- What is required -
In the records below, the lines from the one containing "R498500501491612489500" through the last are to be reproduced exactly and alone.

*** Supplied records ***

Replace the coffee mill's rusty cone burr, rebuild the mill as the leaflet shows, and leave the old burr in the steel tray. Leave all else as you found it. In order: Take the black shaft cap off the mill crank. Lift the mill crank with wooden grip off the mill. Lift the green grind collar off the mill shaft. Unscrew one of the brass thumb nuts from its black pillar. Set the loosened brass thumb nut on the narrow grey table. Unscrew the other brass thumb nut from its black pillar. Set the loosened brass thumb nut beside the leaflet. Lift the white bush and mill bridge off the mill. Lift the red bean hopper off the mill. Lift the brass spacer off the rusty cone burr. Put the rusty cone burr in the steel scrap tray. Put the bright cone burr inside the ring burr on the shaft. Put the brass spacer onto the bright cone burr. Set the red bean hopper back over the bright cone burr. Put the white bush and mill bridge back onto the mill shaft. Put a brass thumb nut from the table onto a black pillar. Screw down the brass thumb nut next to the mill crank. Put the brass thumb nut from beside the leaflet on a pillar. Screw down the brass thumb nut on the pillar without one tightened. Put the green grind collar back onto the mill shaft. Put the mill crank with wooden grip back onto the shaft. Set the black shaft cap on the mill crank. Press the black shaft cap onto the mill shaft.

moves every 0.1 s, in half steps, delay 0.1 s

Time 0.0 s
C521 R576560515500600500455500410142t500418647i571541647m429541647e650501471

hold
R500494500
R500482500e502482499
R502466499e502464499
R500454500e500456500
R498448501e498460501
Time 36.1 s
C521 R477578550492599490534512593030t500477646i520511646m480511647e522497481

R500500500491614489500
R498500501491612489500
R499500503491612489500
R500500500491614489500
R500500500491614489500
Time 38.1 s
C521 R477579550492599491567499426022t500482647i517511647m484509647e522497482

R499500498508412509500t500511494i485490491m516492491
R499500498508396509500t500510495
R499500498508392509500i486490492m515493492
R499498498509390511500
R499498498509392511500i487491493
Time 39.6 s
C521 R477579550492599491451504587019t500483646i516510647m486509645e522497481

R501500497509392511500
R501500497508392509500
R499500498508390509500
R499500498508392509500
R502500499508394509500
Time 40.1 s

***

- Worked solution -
R498500501491612489500
R499500503491612489500
R500500500491614489500
R500500500491614489500
Time 38.1 s
C521 R477579550492599491567499426022t500482647i517511647m484509647e522497482

R499500498508412509500t500511494i485490491m516492491
R499500498508396509500t500510495
R499500498508392509500i486490492m515493492
R499498498509390511500
R499498498509392511500i487491493
Time 39.6 s
C521 R477579550492599491451504587019t500483646i516510647m486509645e522497481

R501500497509392511500
R501500497508392509500
R499500498508390509500
R499500498508392509500
R502500499508394509500
Time 40.1 s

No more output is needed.